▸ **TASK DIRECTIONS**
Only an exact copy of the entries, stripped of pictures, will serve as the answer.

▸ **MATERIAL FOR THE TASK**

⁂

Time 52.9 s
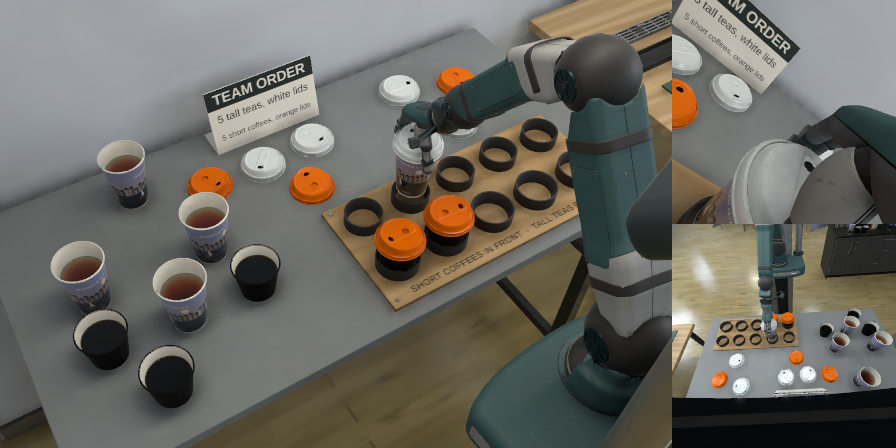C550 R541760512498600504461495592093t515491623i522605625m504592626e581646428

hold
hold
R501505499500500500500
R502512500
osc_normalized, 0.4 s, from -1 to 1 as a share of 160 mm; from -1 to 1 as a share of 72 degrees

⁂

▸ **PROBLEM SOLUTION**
Time 52.9 s
C550 R541760512498600504461495592093t515491623i522605625m504592626e581646428

hold
hold
R501505499500500500500
R502512500
osc_normalized, 0.4 s, from -1 to 1 as a share of 160 mm; from -1 to 1 as a share of 72 degrees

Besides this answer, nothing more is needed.